- First season: 1900; 125 years ago
- Head coach: Joe Battaglia 1st season, 6–5 (.545)
- Stadium: Hubert Jack Stadium (capacity: 3,500)
- Location: Lock Haven, Pennsylvania
- Conference: Pennsylvania State Athletic Conference
- Division: East
- Colors: Crimson and white
- Website: golhu.com

= Lock Haven Bald Eagles football =

The Lock Haven Bald Eagles football program is the intercollegiate American football team for Lock Haven University of Pennsylvania located in Lock Haven, Pennsylvania.
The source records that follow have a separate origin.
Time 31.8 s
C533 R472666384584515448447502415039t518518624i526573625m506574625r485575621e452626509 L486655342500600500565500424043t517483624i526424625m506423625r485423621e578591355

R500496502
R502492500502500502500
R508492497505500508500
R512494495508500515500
The Bald Eagles play in the NCAA Division II and are members of the Pennsylvania State Athletic Conference.

==History==
Lock Haven University of Pennsylvania was founded in 1870, and played their first football games in 1900, when the school was known as Central State Normal School. The team was very successful in the early 1930s, winning the "Pennsylvania State Teachers College football championship" in 1930, 1931, 1933, and 1936. They were founding members of the Pennsylvania State Athletic Conference, joining it in 1951, and won their first conference championship in 1957. They were coached that year by Hubert Jack, who their current stadium is named after. The school's most recent conference championship was in 1979, after compiling a 9–2 record and outscoring opponents 314–168. The team declined in the following years, and have compiled a record of 2–9 or worse in eight of their last ten seasons.

===Classifications===
- 1939–1972: NCAA College Division
- 1958–1969: NAIA
- 1970: NAIA Division II
- 1973–1979: NCAA Division III
- 1980–present: NCAA Division II

===Conference memberships===
- 1900–1933: Independent
- 1934–1950?: Pennsylvania State Teachers Conference
- 1951–present: Pennsylvania State Athletic Conference

==Alumni in the NFL==
Lock Haven has had three alumni play in the National Football League (NFL): John Eisenhooth and Bret Shugarts as replacement players during the 1987 NFL strike, and Chris Collier in 2024.